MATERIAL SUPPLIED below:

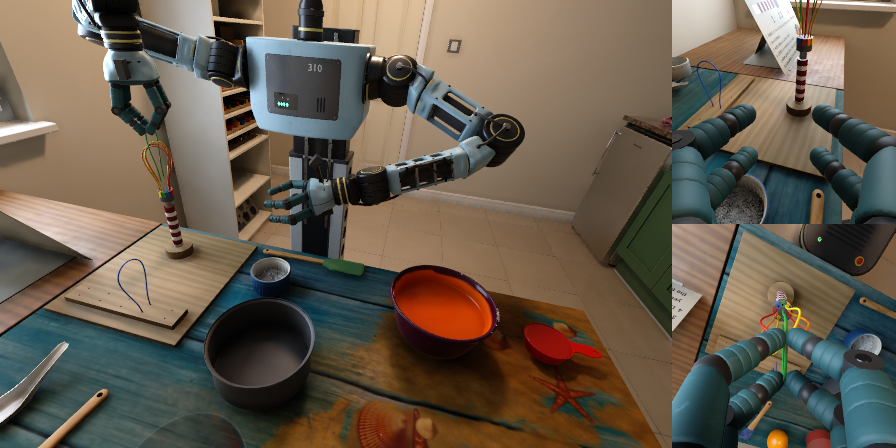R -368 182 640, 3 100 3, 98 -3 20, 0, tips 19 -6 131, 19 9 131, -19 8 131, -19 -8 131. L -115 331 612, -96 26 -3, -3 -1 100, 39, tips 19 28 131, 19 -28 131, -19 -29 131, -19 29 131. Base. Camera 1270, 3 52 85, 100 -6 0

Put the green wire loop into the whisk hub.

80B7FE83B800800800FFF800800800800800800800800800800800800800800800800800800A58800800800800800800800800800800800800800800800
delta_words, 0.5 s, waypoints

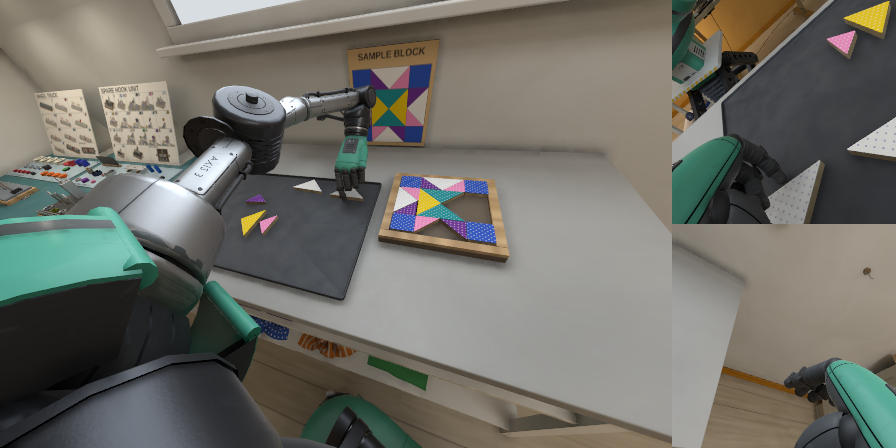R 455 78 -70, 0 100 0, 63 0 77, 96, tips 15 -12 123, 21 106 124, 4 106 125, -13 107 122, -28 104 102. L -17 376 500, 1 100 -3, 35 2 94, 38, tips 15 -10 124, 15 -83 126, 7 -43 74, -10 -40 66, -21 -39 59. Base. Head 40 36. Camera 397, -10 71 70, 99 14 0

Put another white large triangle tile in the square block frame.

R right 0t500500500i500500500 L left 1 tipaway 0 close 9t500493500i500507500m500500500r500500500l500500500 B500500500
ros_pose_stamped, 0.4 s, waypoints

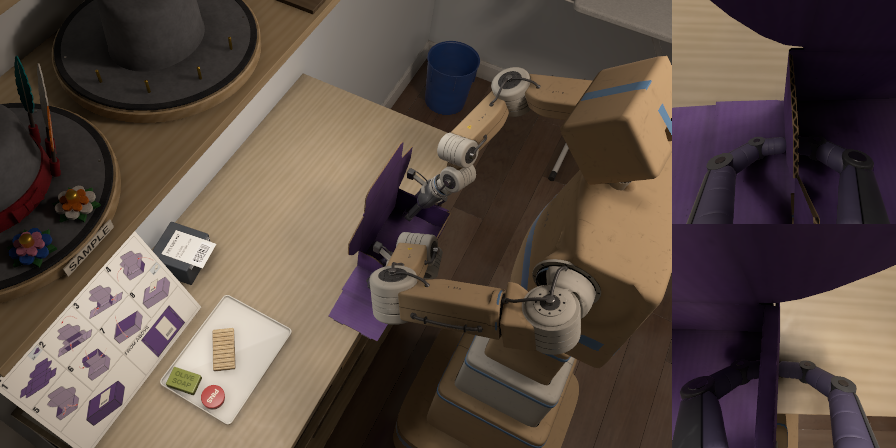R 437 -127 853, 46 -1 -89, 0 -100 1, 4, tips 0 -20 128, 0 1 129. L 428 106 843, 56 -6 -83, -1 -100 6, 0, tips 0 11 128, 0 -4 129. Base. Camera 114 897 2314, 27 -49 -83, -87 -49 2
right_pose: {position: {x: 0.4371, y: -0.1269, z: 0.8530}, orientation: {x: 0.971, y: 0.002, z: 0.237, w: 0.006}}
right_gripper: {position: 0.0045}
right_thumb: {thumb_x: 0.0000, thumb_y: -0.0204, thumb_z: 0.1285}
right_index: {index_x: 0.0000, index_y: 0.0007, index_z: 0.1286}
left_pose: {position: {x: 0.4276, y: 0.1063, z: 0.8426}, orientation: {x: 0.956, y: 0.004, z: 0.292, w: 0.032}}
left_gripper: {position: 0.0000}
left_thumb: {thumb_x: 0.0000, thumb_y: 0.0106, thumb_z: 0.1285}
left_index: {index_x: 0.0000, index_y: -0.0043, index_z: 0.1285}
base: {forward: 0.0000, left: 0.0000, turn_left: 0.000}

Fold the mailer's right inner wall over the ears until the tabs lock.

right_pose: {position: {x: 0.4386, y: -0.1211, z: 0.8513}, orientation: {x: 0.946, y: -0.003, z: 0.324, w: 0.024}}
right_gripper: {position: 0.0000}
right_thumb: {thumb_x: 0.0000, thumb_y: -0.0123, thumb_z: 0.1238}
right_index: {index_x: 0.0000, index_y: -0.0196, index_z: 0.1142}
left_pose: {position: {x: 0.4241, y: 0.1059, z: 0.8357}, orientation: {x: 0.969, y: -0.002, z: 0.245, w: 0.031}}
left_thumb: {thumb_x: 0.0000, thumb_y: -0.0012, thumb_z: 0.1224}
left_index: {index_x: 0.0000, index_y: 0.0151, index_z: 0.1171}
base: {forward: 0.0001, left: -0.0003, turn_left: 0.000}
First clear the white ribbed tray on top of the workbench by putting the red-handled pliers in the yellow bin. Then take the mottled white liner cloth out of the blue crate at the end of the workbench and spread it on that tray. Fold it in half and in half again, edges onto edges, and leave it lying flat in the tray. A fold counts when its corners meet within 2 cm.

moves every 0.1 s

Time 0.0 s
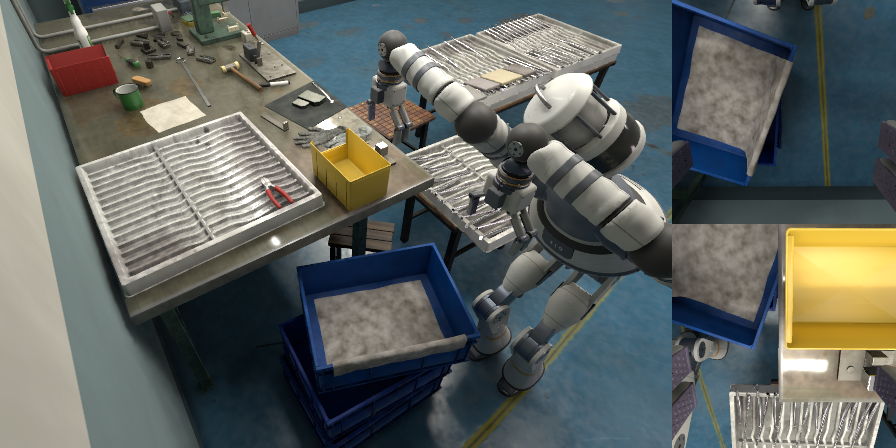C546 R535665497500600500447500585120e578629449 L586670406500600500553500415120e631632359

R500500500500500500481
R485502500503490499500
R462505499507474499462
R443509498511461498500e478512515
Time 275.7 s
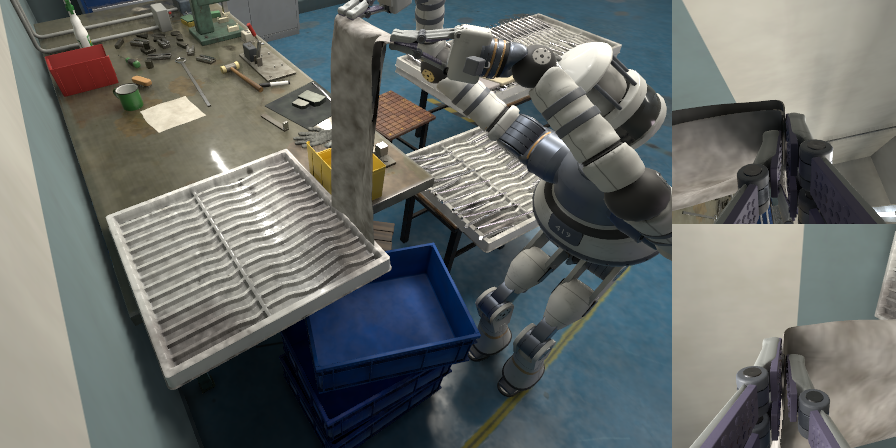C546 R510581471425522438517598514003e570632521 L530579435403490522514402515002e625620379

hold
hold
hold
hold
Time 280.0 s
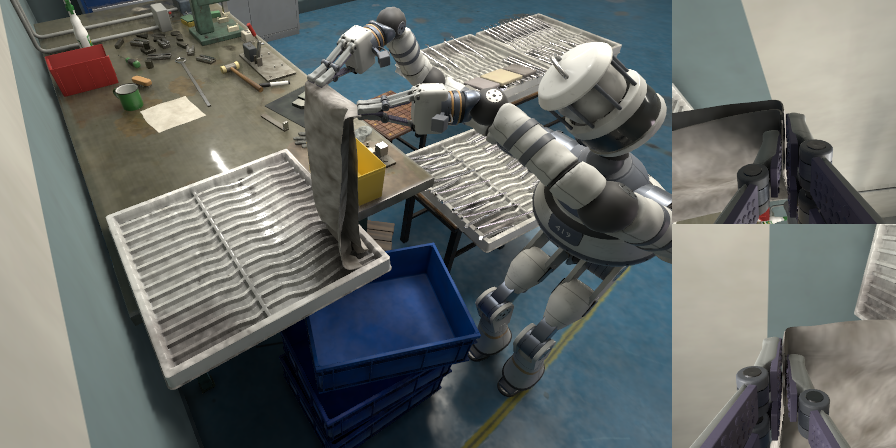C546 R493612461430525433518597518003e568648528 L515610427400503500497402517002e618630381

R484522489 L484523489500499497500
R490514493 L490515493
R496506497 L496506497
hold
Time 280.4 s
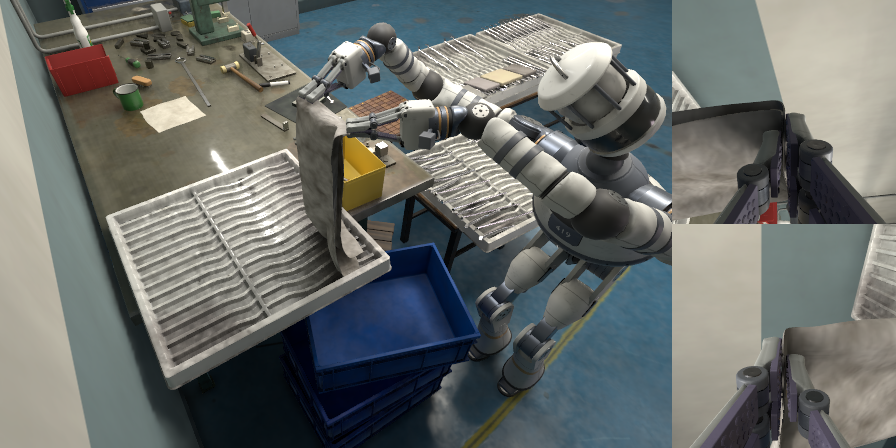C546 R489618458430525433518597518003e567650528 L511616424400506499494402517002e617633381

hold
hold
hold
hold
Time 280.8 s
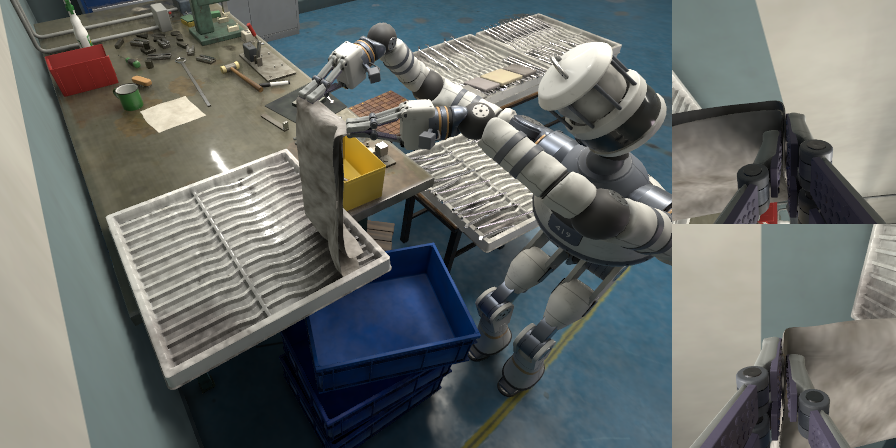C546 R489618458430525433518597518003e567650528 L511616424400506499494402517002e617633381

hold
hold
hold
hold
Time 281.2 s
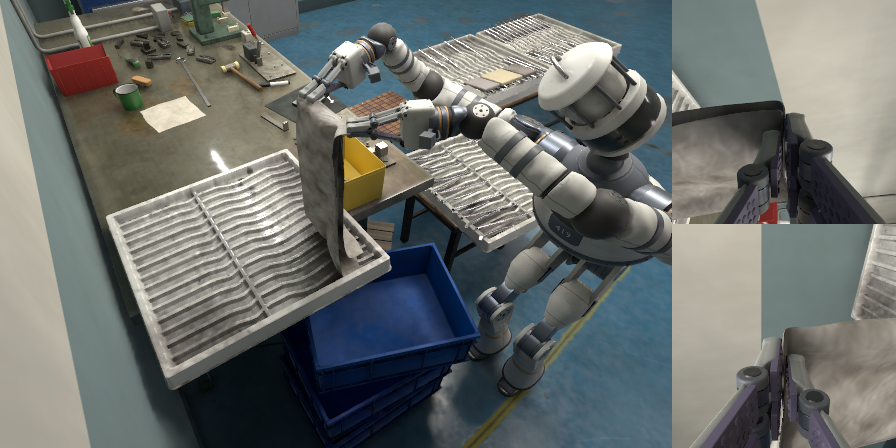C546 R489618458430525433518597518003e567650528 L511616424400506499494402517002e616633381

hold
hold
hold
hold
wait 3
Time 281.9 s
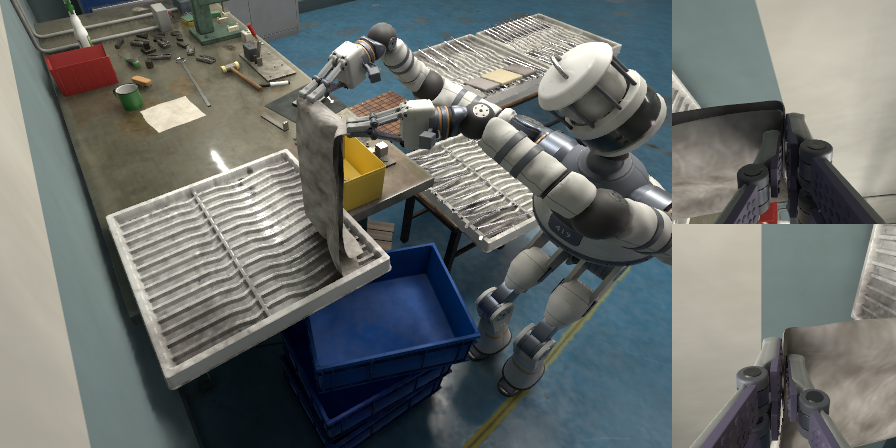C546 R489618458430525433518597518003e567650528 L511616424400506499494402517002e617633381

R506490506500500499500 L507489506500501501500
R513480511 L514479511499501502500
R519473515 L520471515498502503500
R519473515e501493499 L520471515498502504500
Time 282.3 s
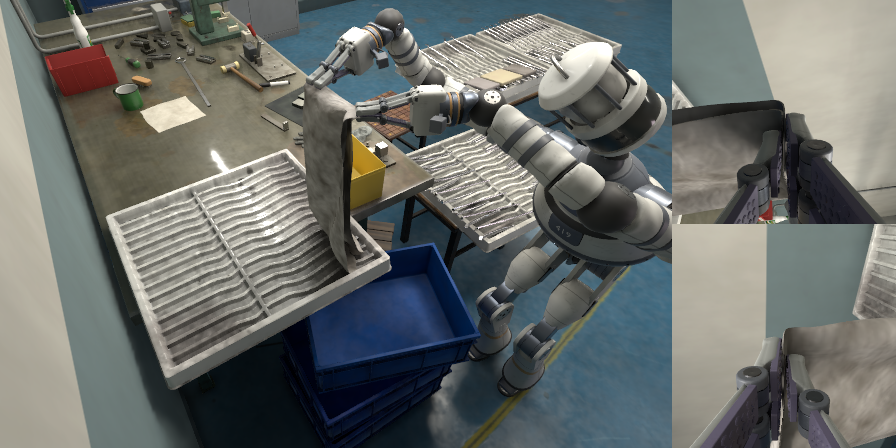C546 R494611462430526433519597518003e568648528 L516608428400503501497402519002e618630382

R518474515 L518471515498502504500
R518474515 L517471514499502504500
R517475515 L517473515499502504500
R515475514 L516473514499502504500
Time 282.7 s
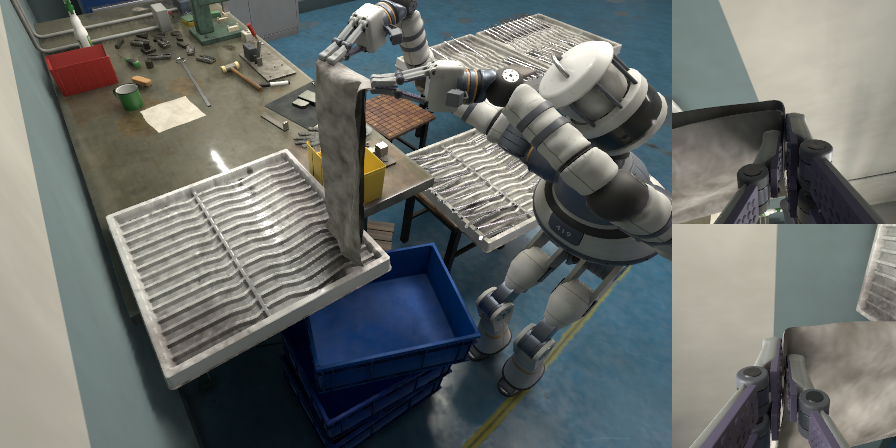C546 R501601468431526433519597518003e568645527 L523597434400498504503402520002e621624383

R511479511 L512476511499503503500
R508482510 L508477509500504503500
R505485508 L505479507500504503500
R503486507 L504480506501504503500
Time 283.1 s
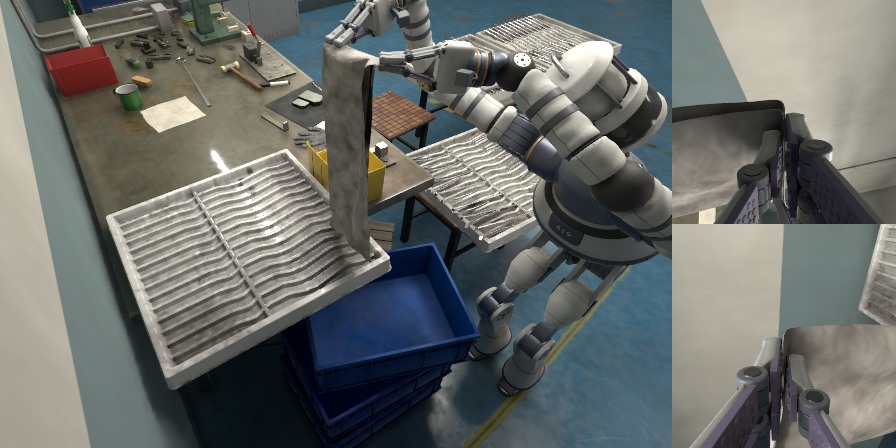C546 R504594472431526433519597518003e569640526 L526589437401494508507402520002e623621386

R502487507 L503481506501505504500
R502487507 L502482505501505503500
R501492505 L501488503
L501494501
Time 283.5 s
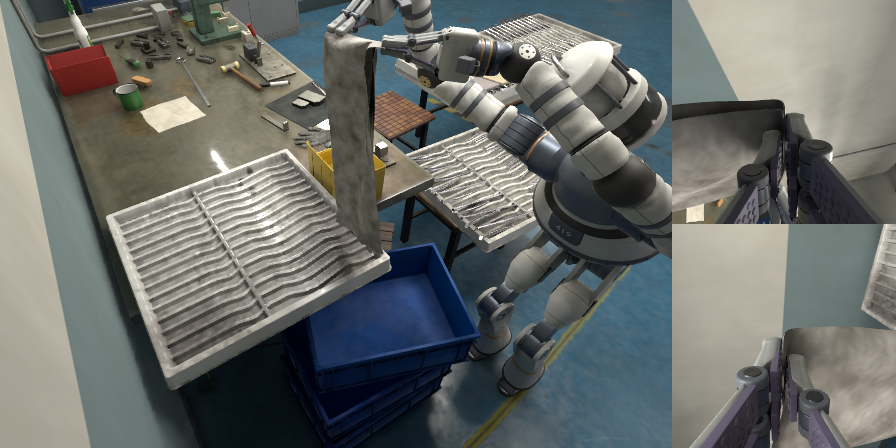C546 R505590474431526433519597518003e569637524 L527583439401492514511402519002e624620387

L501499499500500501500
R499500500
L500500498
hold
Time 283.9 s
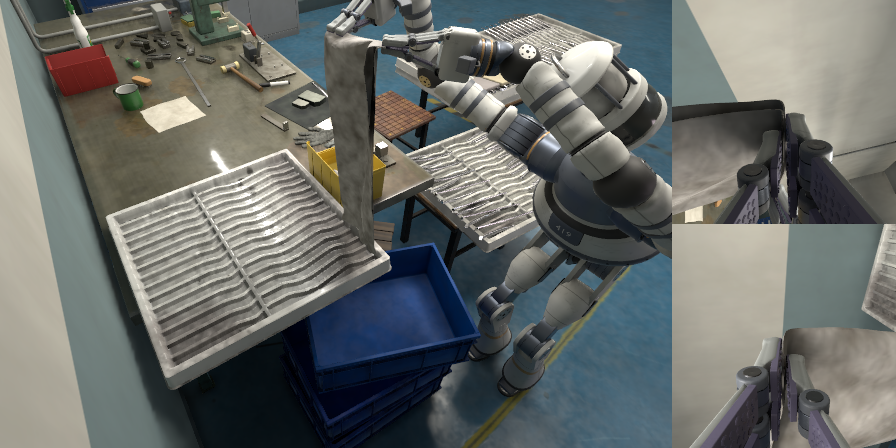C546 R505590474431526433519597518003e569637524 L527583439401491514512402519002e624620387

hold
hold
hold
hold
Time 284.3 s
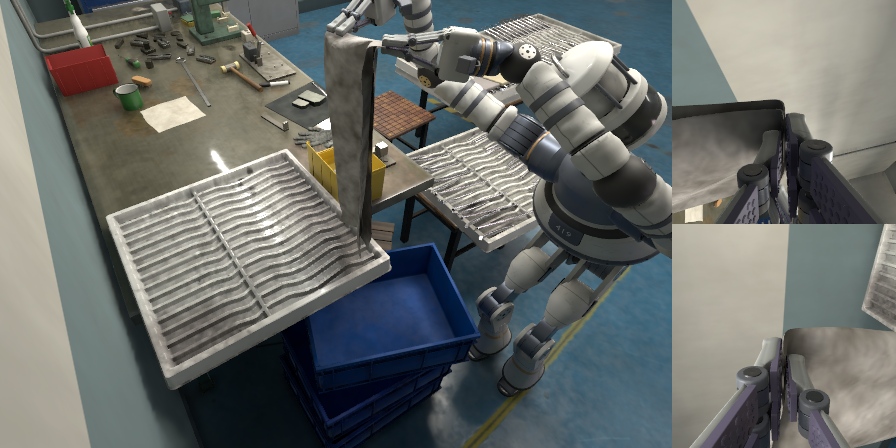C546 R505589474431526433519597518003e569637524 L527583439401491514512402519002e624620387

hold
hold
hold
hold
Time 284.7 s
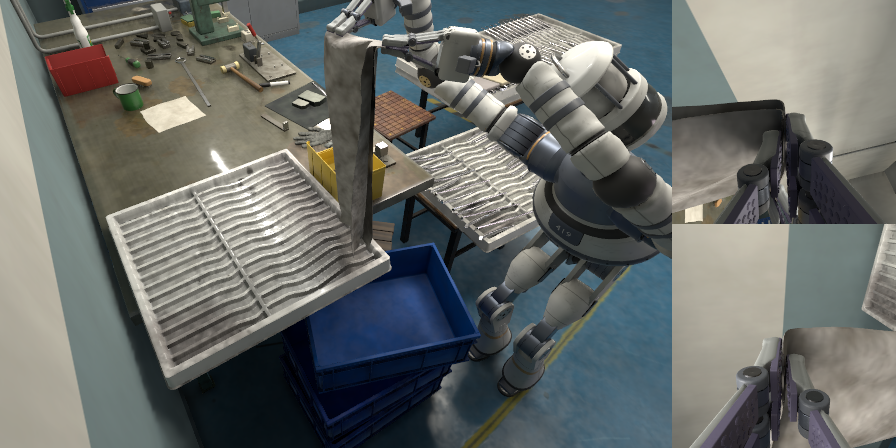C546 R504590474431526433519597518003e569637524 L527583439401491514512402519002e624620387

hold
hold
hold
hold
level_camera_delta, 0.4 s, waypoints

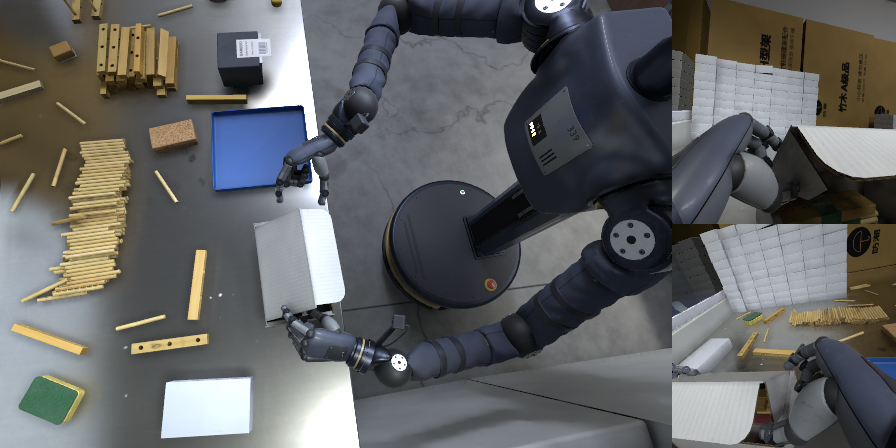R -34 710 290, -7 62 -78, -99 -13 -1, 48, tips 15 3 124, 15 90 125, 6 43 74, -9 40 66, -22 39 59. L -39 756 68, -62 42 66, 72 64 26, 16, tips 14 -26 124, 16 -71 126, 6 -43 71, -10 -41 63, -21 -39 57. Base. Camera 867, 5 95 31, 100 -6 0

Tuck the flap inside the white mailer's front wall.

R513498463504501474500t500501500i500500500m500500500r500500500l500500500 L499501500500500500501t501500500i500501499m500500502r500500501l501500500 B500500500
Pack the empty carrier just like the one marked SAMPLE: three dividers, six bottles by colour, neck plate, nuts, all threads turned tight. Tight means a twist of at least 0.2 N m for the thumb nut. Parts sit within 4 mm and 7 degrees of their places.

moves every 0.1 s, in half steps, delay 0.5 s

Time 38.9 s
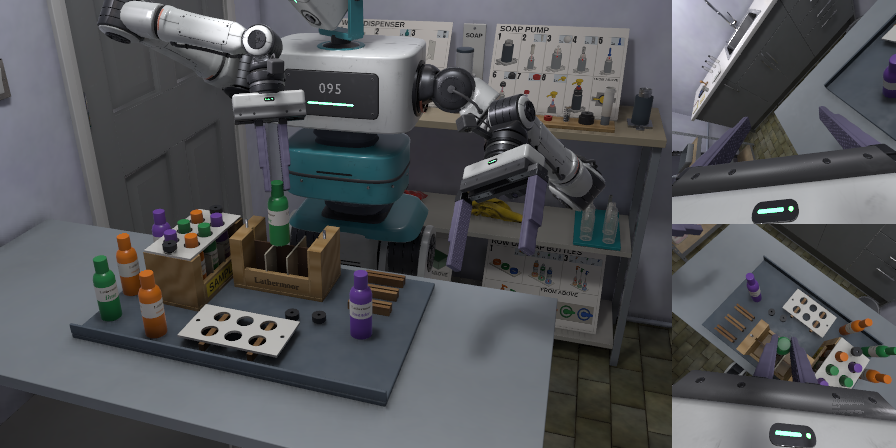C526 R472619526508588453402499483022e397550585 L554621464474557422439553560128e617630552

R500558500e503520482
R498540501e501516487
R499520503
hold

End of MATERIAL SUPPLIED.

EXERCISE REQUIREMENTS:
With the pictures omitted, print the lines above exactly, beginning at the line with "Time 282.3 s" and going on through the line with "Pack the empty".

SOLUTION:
Time 282.3 s
C546 R494611462430526433519597518003e568648528 L516608428400503501497402519002e618630382

R518474515 L518471515498502504500
R518474515 L517471514499502504500
R517475515 L517473515499502504500
R515475514 L516473514499502504500
Time 282.7 s
C546 R501601468431526433519597518003e568645527 L523597434400498504503402520002e621624383

R511479511 L512476511499503503500
R508482510 L508477509500504503500
R505485508 L505479507500504503500
R503486507 L504480506501504503500
Time 283.1 s
C546 R504594472431526433519597518003e569640526 L526589437401494508507402520002e623621386

R502487507 L503481506501505504500
R502487507 L502482505501505503500
R501492505 L501488503
L501494501
Time 283.5 s
C546 R505590474431526433519597518003e569637524 L527583439401492514511402519002e624620387

L501499499500500501500
R499500500
L500500498
hold
Time 283.9 s
C546 R505590474431526433519597518003e569637524 L527583439401491514512402519002e624620387

hold
hold
hold
hold
Time 284.3 s
C546 R505589474431526433519597518003e569637524 L527583439401491514512402519002e624620387

hold
hold
hold
hold
Time 284.7 s
C546 R504590474431526433519597518003e569637524 L527583439401491514512402519002e624620387

hold
hold
hold
hold
level_camera_delta, 0.4 s, waypoints

R -34 710 290, -7 62 -78, -99 -13 -1, 48, tips 15 3 124, 15 90 125, 6 43 74, -9 40 66, -22 39 59. L -39 756 68, -62 42 66, 72 64 26, 16, tips 14 -26 124, 16 -71 126, 6 -43 71, -10 -41 63, -21 -39 57. Base. Camera 867, 5 95 31, 100 -6 0

Tuck the flap inside the white mailer's front wall.

R513498463504501474500t500501500i500500500m500500500r500500500l500500500 L499501500500500500501t501500500i500501499m500500502r500500501l501500500 B500500500
Pack the empty carrier just like the one marked SAMPLE: three dividers, six bottles by colour, neck plate, nuts, all threads turned tight. Tight means a twist of at least 0.2 N m for the thumb nut. Parts sit within 4 mm and 7 degrees of their places.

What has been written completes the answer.